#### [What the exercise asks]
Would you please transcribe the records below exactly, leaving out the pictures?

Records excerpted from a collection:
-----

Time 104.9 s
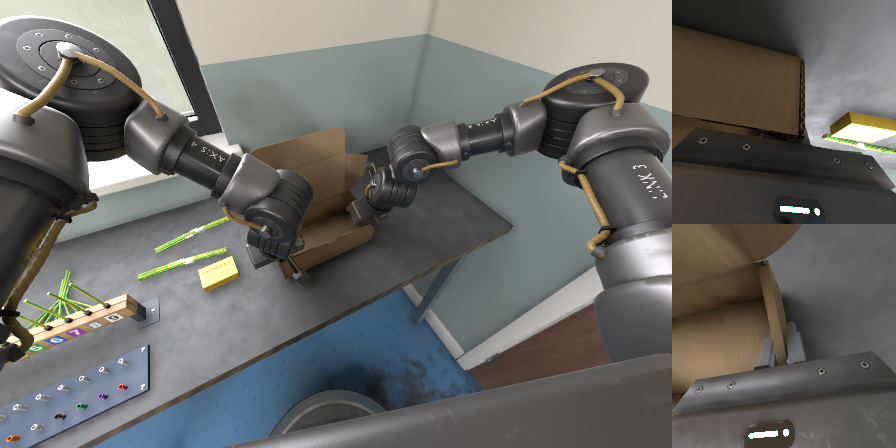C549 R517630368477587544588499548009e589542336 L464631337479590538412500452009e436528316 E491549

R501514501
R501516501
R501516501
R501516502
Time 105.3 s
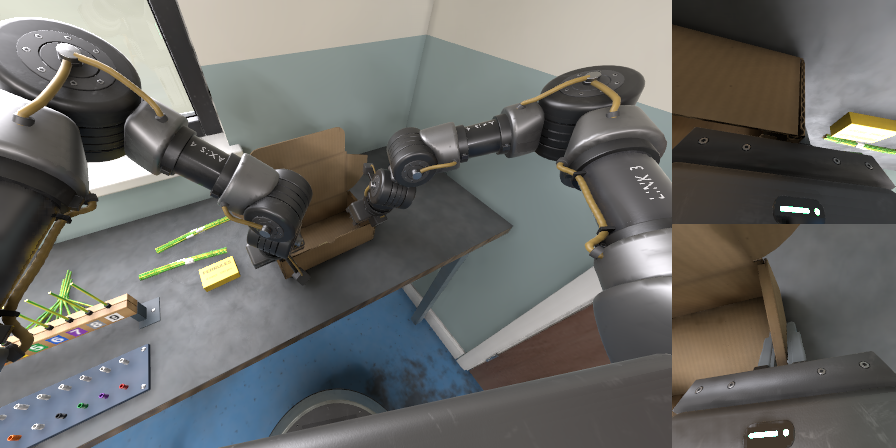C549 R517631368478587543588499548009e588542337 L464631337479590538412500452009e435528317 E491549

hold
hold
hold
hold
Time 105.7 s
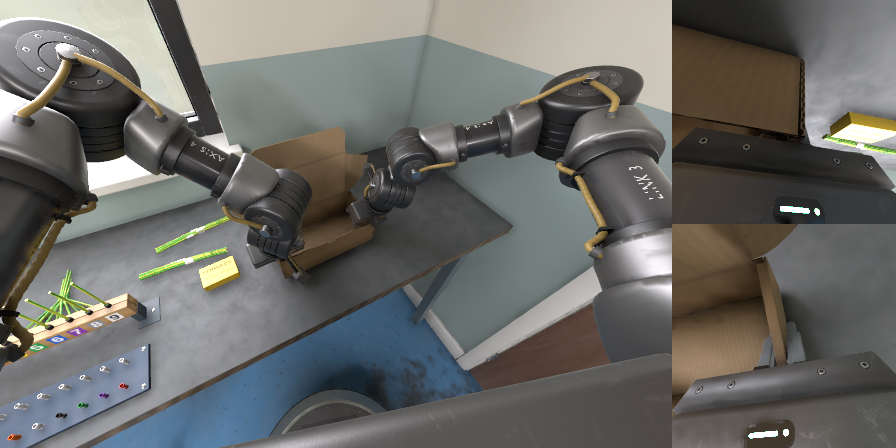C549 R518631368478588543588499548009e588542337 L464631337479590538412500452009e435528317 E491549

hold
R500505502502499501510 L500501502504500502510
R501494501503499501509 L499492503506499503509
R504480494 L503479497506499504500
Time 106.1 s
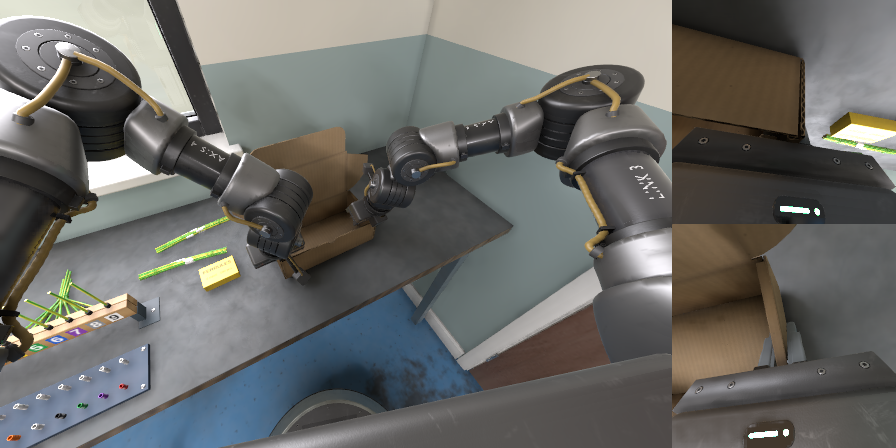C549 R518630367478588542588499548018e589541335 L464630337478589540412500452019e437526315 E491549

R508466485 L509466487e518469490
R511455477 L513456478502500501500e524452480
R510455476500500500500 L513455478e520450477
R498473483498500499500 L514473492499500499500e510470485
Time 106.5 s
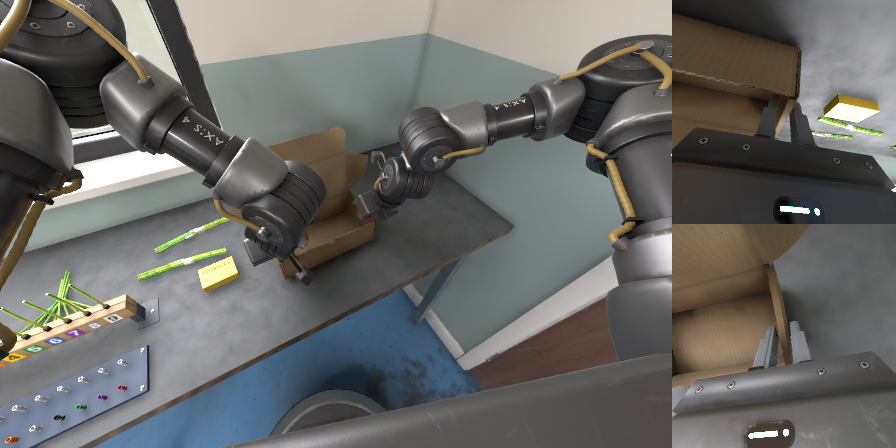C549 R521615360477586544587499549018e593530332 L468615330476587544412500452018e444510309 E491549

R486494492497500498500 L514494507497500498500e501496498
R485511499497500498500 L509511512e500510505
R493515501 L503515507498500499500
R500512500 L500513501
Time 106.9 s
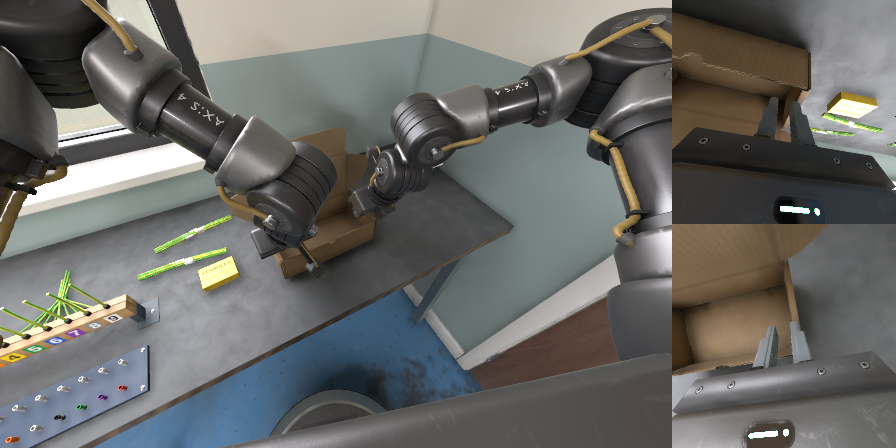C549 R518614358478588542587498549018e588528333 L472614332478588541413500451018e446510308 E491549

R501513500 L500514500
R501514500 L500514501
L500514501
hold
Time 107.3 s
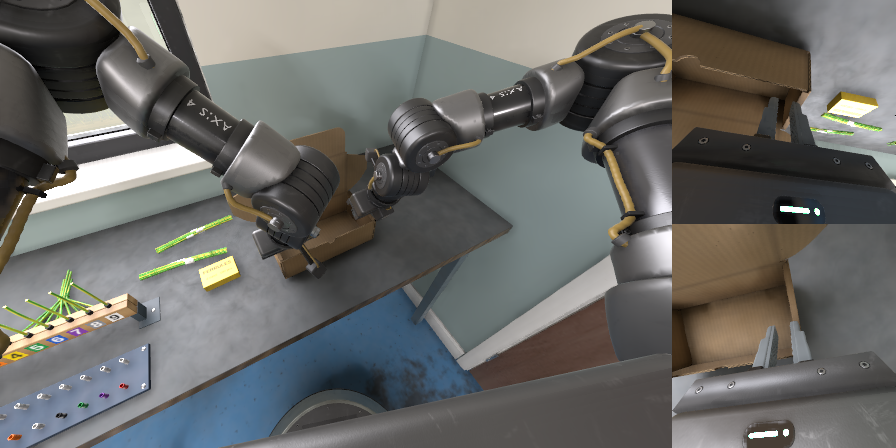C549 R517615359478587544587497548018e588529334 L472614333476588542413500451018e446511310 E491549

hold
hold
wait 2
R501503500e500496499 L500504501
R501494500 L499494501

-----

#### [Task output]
Time 104.9 s
C549 R517630368477587544588499548009e589542336 L464631337479590538412500452009e436528316 E491549

R501514501
R501516501
R501516501
R501516502
Time 105.3 s
C549 R517631368478587543588499548009e588542337 L464631337479590538412500452009e435528317 E491549

hold
hold
hold
hold
Time 105.7 s
C549 R518631368478588543588499548009e588542337 L464631337479590538412500452009e435528317 E491549

hold
R500505502502499501510 L500501502504500502510
R501494501503499501509 L499492503506499503509
R504480494 L503479497506499504500
Time 106.1 s
C549 R518630367478588542588499548018e589541335 L464630337478589540412500452019e437526315 E491549

R508466485 L509466487e518469490
R511455477 L513456478502500501500e524452480
R510455476500500500500 L513455478e520450477
R498473483498500499500 L514473492499500499500e510470485
Time 106.5 s
C549 R521615360477586544587499549018e593530332 L468615330476587544412500452018e444510309 E491549

R486494492497500498500 L514494507497500498500e501496498
R485511499497500498500 L509511512e500510505
R493515501 L503515507498500499500
R500512500 L500513501
Time 106.9 s
C549 R518614358478588542587498549018e588528333 L472614332478588541413500451018e446510308 E491549

R501513500 L500514500
R501514500 L500514501
L500514501
hold
Time 107.3 s
C549 R517615359478587544587497548018e588529334 L472614333476588542413500451018e446511310 E491549

hold
hold
wait 2
R501503500e500496499 L500504501
R501494500 L499494501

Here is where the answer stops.